日本語を読む その3~ドラマ・リーディング形式による上演~『老花夜想』  公演情報 世田谷パブリックシアター「日本語を読む その3~ドラマ・リーディング形式による上演~『老花夜想』 」の観てきた!クチコミとコメント

  • 演出という仕事
    若手演出家によるドラマ・リーディングの3本目は中屋敷法仁の演出で、太田省吾の作品を。上演時間は約90分。
    今回は登場人物が多いこともあり、ほかの2本ではあまり感じられなかった演出の仕事ぶりがちゃんとわかった。一つは戯曲の登場人物12名に対して、役者を8名にしたこと。アフタートークによると、これは戯曲で指定されたものではなく、演出家の判断でそう決めたものだという。登場人物が多いと混乱を招きやすい。観客の理解を助けるという配慮から出演者を8名にするのがベストだと判断したそうだ。
    もう一つ、ト書きの扱いについてもほかの2作と違いがあった。役者それぞれが、自分の役について書かれたト書きを基本的には自分でしゃべっていたというのが特徴的。また複数の役に向けてのト書きでは、その複数を演じる役者がユニゾンでト書きを読んでいた。たとえば「AとB、退場」というト書きがあったとすれば、そのト書きをAとBが声をそろえて読むわけだ。いっぽうまた、役者個別のト書きではなく、全体的な状況説明のような場合は、出番が後半にしかない役者が主にそのト書きの読み手を担った。そんな具合で、ト書きの読みにも独特の割り振りがあり、そこにも演出家の創意工夫が感じられた。

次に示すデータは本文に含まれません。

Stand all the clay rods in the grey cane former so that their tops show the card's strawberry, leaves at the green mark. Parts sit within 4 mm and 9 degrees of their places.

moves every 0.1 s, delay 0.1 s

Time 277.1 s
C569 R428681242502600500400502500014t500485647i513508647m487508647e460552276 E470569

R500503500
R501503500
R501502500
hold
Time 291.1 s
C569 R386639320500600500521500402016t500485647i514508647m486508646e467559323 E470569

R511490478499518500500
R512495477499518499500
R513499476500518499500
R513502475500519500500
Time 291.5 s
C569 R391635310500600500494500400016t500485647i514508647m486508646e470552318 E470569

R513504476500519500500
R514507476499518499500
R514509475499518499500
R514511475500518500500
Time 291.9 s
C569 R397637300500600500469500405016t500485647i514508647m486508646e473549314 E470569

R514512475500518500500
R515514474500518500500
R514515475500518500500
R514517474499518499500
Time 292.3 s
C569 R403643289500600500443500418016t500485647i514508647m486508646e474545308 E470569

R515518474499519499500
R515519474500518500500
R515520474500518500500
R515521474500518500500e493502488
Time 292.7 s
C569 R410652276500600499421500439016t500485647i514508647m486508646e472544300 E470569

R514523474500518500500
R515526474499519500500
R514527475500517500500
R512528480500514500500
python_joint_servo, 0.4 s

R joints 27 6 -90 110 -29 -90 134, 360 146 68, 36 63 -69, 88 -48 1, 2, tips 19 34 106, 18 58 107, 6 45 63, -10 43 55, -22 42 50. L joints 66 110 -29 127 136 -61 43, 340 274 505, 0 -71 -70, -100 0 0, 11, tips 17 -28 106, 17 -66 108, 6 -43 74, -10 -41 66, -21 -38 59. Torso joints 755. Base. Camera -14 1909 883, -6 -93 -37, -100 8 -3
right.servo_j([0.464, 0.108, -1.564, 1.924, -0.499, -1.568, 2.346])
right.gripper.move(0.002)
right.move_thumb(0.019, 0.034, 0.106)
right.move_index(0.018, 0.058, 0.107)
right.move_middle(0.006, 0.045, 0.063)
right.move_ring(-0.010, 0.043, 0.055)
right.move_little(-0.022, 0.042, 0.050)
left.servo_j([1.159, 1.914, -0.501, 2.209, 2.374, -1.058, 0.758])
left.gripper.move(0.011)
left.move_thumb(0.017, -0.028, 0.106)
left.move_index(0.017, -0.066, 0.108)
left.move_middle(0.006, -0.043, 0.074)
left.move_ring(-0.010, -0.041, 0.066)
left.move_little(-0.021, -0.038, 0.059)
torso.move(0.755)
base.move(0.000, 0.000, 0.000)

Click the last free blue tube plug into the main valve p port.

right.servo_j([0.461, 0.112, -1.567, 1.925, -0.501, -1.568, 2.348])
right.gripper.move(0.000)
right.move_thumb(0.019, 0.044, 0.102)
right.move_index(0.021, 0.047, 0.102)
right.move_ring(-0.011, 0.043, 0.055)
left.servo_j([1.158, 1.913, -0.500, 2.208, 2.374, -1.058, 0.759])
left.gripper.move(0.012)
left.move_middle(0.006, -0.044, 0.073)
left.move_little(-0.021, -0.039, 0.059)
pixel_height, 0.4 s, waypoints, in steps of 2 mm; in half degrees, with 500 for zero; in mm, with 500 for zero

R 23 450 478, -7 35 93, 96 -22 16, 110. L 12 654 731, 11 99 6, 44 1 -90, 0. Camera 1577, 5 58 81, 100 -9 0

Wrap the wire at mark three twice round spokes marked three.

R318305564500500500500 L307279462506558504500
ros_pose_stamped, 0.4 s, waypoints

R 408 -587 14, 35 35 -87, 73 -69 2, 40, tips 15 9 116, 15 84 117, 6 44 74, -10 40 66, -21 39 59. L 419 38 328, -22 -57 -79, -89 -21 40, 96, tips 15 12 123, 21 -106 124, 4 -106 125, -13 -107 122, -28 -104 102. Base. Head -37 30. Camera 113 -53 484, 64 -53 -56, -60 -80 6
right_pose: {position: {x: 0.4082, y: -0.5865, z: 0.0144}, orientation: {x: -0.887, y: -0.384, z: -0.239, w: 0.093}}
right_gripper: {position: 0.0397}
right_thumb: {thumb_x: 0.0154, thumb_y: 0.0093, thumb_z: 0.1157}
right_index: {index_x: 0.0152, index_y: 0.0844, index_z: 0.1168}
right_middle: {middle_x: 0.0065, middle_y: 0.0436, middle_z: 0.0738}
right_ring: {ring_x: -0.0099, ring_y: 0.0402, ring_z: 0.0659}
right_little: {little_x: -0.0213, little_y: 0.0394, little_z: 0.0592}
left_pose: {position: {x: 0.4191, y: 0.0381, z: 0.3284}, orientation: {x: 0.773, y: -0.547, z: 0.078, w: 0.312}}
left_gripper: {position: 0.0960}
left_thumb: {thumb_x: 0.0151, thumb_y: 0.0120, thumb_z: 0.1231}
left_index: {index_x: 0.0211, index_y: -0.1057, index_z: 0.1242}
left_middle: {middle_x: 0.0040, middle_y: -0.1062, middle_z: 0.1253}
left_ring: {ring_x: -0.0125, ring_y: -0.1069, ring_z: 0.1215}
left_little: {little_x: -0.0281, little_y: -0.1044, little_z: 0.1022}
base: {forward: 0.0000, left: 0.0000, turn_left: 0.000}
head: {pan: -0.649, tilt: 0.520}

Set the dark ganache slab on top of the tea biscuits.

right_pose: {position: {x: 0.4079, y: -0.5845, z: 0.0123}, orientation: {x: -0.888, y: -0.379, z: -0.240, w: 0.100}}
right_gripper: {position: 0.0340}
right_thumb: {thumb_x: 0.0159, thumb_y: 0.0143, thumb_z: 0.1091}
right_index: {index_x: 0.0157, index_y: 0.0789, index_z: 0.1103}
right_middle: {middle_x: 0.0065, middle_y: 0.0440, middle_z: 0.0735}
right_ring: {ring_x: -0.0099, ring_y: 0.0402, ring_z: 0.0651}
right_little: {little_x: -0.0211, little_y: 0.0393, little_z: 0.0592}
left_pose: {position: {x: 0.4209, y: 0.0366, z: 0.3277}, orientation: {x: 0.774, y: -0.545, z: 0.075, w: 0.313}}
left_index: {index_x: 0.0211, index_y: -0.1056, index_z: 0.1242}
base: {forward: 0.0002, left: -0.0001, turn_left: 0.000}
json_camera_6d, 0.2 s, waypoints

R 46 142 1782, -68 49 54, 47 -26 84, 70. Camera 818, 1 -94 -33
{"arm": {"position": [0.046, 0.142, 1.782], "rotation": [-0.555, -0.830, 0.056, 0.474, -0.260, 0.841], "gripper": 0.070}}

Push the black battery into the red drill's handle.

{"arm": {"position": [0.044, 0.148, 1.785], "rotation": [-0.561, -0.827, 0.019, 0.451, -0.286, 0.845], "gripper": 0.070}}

    アフタートークによると、中屋敷はこの日の午後にトルコからもどったばかりとのこと。イスタンブールで例の蛇使いを上演してきたわけで、考えてみればずいぶん無茶なスケジュールだが、トークによるとリーディングは基本的に稽古を2~3回やっただけで本番に臨むそうなので、だからこういう綱渡り的なことも可能だったのだろう。

    太田省吾の作品はこれまでまともに見たことがない。劇団地点がやったのは全テクストからの抜粋だし、晩年の作である「ヤジルシ」は途中で興味をなくして席を立ったのだった。
    「老花夜想(ノクターン)」という作品は太田が沈黙劇を始める以前に書いたもの。月食の夜に老いた娼婦の思い出が幻想的に花開く。月が人間に特別な影響を与えるファンタジーといえば「月の輝く夜に」という映画を思い出すが、この作品もそういう系列の物語のようだ。この戯曲は面白かった。

    役者では老いた娼婦を演じる内田淳子の演技が飛びぬけてすばらしい。ほかの出演者だって全然悪くないのだが、彼女の演技力はなんだかものすごく特別なものに思える。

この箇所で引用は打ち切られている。